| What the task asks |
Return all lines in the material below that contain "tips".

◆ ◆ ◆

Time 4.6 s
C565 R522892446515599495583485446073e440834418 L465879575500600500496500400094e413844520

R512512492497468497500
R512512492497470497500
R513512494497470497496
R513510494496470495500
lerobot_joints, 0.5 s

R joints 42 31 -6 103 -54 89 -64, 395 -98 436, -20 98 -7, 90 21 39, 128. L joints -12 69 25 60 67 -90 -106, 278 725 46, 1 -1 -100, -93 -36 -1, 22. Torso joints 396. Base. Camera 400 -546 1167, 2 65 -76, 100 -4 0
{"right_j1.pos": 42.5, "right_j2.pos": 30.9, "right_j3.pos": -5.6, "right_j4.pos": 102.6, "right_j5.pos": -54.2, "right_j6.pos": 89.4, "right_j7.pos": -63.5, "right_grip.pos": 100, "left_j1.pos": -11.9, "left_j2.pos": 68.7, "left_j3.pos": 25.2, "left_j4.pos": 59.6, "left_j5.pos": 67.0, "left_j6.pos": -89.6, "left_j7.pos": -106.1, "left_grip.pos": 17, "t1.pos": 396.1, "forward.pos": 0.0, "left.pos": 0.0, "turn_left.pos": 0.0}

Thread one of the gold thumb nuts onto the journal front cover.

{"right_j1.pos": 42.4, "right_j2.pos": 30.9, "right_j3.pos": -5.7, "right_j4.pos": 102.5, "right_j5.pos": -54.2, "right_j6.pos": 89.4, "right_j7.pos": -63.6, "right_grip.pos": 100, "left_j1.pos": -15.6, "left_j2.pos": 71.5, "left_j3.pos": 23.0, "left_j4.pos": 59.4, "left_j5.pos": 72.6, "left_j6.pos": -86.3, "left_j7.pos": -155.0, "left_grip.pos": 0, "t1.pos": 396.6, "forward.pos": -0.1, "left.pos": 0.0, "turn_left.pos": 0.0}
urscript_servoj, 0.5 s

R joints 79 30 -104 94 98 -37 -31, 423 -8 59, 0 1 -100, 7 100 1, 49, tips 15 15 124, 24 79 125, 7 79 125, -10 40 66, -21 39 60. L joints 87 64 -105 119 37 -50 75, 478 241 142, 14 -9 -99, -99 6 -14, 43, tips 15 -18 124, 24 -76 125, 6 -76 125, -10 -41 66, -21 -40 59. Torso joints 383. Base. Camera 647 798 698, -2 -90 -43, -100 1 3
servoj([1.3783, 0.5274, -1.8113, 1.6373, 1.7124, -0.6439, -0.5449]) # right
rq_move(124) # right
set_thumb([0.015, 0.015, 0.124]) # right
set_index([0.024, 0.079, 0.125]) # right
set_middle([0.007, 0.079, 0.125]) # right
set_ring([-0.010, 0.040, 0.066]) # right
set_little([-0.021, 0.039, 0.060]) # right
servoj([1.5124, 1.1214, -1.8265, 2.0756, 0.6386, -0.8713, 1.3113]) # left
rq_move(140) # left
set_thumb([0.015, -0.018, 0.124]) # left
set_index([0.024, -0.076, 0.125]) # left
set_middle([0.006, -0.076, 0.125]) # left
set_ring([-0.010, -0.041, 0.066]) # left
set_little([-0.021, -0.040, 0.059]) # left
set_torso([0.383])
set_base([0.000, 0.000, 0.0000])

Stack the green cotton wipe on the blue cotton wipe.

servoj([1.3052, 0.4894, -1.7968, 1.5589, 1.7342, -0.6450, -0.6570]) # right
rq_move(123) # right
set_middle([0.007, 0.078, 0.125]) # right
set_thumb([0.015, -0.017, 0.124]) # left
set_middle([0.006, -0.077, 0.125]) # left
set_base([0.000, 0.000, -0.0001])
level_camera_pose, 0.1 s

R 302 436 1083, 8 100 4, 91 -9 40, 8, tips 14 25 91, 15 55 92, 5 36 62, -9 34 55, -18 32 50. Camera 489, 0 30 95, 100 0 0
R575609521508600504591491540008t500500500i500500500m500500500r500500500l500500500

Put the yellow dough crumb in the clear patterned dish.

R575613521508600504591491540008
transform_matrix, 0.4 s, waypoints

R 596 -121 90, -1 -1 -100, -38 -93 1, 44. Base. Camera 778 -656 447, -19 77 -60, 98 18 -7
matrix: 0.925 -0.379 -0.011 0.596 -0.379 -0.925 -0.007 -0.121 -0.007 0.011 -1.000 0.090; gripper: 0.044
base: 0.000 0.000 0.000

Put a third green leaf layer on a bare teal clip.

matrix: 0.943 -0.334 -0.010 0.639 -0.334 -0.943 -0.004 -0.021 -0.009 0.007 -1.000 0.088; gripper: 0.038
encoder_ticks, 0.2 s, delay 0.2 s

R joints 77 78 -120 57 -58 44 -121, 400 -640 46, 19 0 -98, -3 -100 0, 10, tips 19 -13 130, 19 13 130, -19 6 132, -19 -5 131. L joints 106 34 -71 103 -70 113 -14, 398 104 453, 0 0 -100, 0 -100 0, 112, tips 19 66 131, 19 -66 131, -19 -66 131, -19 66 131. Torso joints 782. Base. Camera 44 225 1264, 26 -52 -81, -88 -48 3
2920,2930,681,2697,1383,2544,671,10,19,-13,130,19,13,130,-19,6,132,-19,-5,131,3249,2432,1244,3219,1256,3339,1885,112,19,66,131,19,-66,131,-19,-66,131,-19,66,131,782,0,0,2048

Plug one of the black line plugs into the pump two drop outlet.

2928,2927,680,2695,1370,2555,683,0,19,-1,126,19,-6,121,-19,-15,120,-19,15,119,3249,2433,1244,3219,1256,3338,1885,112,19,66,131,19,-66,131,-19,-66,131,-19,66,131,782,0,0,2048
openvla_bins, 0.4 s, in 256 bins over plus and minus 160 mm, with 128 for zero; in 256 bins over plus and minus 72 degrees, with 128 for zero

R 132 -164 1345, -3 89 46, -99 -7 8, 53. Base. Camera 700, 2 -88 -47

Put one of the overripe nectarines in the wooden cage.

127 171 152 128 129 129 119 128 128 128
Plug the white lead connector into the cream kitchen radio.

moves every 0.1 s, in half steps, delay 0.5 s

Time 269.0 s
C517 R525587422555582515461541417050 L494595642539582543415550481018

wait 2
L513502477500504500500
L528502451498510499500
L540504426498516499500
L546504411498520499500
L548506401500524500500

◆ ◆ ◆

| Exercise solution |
R joints 79 30 -104 94 98 -37 -31, 423 -8 59, 0 1 -100, 7 100 1, 49, tips 15 15 124, 24 79 125, 7 79 125, -10 40 66, -21 39 60. L joints 87 64 -105 119 37 -50 75, 478 241 142, 14 -9 -99, -99 6 -14, 43, tips 15 -18 124, 24 -76 125, 6 -76 125, -10 -41 66, -21 -40 59. Torso joints 383. Base. Camera 647 798 698, -2 -90 -43, -100 1 3
R 302 436 1083, 8 100 4, 91 -9 40, 8, tips 14 25 91, 15 55 92, 5 36 62, -9 34 55, -18 32 50. Camera 489, 0 30 95, 100 0 0
R joints 77 78 -120 57 -58 44 -121, 400 -640 46, 19 0 -98, -3 -100 0, 10, tips 19 -13 130, 19 13 130, -19 6 132, -19 -5 131. L joints 106 34 -71 103 -70 113 -14, 398 104 453, 0 0 -100, 0 -100 0, 112, tips 19 66 131, 19 -66 131, -19 -66 131, -19 66 131. Torso joints 782. Base. Camera 44 225 1264, 26 -52 -81, -88 -48 3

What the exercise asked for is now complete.